Twenty-five years after Title IX's enactment, women have improved their numbers on faculties, but remain significantly underrepresented in top positions. During the 1993-94 school year, the most recent year for which data is available, approximately 73 percent of elementary and secondary school teachers were women, but only 35 percent of school principals were women.

Women now make up less than 30 percent of all faculty members in colleges and universities, which is particularly striking since women earn closer to 40 percent of all doctoral degrees. Women are most numerous at two-year public colleges, making up 37.9 percent of faculty members, and are least represented on faculties at private four-year colleges and universities with significant research facilities, where they are only 19.5 percent of the faculty. Before Title IX, women were 10 percent of the faculty at such institutions.

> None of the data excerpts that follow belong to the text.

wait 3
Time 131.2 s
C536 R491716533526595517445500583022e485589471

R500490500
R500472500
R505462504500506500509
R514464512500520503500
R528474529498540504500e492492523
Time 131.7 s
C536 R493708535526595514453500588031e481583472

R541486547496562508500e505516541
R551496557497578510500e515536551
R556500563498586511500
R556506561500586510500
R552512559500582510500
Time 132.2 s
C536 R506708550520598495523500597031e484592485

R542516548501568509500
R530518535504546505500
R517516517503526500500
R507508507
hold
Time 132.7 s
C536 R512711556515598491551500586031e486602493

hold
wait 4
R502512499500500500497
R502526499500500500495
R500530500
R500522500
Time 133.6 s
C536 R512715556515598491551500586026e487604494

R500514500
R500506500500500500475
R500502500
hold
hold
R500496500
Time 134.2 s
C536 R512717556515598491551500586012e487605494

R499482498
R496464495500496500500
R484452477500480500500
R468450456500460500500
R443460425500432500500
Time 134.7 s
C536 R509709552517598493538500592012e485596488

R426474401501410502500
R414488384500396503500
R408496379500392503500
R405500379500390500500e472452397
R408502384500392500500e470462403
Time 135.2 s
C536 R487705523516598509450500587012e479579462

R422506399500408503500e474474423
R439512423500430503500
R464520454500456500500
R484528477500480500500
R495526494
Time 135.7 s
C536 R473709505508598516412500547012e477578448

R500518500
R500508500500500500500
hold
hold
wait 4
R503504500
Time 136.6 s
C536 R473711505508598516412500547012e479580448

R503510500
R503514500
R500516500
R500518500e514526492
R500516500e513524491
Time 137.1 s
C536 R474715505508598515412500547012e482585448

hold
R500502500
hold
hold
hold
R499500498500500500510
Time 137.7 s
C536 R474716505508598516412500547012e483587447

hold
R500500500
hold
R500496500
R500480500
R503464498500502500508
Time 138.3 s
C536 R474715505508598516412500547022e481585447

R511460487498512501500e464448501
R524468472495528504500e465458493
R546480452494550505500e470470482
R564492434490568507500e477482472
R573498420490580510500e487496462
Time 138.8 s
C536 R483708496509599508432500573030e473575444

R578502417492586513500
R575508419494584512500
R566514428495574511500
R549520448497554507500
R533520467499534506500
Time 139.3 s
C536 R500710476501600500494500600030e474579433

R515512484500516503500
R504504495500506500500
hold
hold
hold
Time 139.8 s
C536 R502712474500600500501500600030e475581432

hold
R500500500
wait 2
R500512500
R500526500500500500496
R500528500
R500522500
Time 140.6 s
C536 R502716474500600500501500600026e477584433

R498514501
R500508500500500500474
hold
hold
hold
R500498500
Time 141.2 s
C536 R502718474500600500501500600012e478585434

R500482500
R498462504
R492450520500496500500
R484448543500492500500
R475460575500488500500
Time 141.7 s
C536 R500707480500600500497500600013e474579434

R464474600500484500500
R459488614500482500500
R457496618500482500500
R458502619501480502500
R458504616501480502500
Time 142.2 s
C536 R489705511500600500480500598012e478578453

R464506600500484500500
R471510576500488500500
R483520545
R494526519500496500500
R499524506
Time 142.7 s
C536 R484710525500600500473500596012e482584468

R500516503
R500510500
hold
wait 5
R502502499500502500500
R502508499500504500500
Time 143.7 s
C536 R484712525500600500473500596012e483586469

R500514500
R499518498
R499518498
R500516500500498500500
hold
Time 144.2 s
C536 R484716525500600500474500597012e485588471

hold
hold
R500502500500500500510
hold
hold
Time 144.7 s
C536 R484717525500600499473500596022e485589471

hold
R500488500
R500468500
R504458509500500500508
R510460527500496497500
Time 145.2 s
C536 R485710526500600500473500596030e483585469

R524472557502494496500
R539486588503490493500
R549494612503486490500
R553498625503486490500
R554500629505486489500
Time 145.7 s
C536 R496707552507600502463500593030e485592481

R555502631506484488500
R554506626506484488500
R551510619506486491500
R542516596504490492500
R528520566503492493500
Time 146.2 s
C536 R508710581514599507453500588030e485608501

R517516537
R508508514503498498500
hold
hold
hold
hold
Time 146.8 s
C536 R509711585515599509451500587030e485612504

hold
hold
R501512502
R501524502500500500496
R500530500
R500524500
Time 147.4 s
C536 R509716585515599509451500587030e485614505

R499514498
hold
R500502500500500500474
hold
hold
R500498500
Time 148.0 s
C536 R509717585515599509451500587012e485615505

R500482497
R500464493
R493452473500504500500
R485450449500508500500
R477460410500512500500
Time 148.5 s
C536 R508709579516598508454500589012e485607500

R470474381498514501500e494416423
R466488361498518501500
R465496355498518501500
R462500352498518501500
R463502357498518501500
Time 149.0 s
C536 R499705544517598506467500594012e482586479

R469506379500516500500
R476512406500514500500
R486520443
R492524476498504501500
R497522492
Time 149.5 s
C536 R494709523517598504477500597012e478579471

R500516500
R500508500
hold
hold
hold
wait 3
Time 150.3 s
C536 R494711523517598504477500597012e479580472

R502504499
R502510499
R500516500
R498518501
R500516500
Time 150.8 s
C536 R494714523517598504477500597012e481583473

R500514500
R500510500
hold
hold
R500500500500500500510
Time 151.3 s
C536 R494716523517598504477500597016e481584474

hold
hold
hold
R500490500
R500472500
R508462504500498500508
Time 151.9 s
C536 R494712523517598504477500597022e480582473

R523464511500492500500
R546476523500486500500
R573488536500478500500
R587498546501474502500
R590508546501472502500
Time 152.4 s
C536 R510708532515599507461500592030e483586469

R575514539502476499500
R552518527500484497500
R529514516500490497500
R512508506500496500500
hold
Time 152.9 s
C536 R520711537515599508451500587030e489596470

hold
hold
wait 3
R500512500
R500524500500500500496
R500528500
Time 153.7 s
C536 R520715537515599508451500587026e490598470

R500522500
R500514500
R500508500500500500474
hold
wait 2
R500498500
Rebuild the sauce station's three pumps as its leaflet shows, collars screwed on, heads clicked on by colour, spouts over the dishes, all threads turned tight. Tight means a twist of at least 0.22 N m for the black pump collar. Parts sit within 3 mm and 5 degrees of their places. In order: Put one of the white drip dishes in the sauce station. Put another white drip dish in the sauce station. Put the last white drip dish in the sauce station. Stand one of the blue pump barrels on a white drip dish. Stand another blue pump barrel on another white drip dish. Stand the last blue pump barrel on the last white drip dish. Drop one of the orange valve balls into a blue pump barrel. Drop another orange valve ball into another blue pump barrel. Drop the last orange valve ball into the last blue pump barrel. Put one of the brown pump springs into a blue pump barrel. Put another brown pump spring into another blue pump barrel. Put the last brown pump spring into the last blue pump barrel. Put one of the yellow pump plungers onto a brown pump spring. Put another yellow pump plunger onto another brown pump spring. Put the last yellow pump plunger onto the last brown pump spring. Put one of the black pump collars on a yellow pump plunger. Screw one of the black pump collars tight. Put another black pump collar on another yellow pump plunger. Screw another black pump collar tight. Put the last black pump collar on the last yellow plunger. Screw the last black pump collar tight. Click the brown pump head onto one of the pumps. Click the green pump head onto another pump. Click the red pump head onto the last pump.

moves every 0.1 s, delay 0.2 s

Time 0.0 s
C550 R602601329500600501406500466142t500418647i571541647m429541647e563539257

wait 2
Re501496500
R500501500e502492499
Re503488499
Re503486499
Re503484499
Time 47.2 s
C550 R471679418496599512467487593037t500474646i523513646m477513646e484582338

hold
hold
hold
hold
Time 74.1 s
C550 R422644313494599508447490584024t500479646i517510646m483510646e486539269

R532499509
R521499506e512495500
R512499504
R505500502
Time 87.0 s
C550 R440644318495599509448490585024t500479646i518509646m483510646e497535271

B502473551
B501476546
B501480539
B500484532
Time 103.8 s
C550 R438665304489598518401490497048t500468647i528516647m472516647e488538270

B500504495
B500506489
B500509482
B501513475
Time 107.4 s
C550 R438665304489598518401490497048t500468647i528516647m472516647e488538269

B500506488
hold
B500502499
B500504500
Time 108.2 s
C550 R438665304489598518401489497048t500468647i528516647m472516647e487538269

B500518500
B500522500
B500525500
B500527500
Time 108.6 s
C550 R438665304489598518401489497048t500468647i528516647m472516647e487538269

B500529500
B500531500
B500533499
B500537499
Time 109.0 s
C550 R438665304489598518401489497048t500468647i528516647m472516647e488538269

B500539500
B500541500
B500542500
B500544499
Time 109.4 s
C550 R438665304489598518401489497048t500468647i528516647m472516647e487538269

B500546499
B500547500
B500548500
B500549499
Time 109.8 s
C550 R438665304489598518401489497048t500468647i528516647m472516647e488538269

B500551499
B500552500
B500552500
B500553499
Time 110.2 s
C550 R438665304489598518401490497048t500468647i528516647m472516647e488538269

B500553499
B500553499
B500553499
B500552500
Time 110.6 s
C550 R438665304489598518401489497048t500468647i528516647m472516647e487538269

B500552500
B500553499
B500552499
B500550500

In addition to making up a minority of the teaching faculty at colleges and universities around the country, women generally have remained in the lower faculty ranks, just as was true before Title IX's enactment. A study by the NEA cited during Title IX's hearings found that women made up 32.5 percent of instructors, 19.4 percent of assistant professors, 15.1 percent of associate professors, and 8.7 percent of full professors. Only 9 percent of women who embarked on college teaching careers attained the rank of full professor at that time. Women were promoted far more slowly than their male counterparts, and they often lacked tenure.

In 1993, women were 17 percent of all full professors, 30 percent of associate professors, 42 percent of assistant professors, and 49 percent of instructors. Women of color made up 1.9 percent of full-time professors. Forty-one percent of all female faculty were employed part-time, compared to 29 percent of male faculty. In 1994, 72 percent of all male teachers were tenured, compared to only 48 percent of female faculty.

Women in Administration. When Title IX became law, women were noticeably absent at the administrative level in educational institutions across the country. Women reached the rank of department chair at the absurdly low level of less than one percent. The number of women college presidents–less than 150–was incredibly low, even at women's colleges.

Today, more than 450 educational institutions are headed by women. However, there are approximately 3,400 institutions of higher learning in this country, which means fully 87 percent are headed by men. Women administrators are more likely than men to hold positions in external affairs and student services than in executive, administrative, and academic affairs. Within each of these administrative categories, women on average are employed at lower ranks and earn lower salaries than their male counterparts. Salary differences are especially prevalent in the upper ranks.

Wage Gaps. Equal pay for equal work has not been a reality for women employed in educational institutions. Before Title IX, women received smaller salaries than their male colleagues at all faculty ranks, and the wage gaps increased as they progressed up the career ladder. During the hearings on Title IX, there was testimony that women professors received an average salary of $11,649, compared to $12,768 for men.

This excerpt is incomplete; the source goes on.